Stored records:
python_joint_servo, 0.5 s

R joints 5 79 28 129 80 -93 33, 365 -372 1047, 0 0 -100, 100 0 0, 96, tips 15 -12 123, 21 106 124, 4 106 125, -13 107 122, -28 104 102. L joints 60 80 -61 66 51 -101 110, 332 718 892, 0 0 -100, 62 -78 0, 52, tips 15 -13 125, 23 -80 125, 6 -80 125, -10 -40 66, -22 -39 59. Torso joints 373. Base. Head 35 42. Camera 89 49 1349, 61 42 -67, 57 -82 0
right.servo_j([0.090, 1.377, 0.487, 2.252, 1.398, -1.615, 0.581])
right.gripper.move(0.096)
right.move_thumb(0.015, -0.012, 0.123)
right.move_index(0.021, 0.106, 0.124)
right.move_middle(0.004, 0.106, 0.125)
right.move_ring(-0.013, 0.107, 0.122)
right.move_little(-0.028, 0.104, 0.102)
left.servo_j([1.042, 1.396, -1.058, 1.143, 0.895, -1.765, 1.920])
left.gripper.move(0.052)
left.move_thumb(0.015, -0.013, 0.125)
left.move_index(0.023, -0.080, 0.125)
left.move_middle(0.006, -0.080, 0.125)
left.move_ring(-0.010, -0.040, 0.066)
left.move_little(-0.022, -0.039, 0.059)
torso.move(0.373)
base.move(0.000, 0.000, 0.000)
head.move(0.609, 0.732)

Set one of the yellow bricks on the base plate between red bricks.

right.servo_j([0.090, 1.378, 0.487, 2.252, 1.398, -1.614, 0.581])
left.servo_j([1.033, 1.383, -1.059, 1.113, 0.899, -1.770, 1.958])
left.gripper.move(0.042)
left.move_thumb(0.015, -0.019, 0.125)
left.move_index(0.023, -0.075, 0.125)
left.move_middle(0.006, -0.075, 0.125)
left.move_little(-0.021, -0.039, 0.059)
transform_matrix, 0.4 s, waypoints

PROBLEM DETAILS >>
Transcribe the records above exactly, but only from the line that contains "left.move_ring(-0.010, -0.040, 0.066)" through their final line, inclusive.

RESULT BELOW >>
left.move_ring(-0.010, -0.040, 0.066)
left.move_little(-0.022, -0.039, 0.059)
torso.move(0.373)
base.move(0.000, 0.000, 0.000)
head.move(0.609, 0.732)

Set one of the yellow bricks on the base plate between red bricks.

right.servo_j([0.090, 1.378, 0.487, 2.252, 1.398, -1.614, 0.581])
left.servo_j([1.033, 1.383, -1.059, 1.113, 0.899, -1.770, 1.958])
left.gripper.move(0.042)
left.move_thumb(0.015, -0.019, 0.125)
left.move_index(0.023, -0.075, 0.125)
left.move_middle(0.006, -0.075, 0.125)
left.move_little(-0.021, -0.039, 0.059)
transform_matrix, 0.4 s, waypoints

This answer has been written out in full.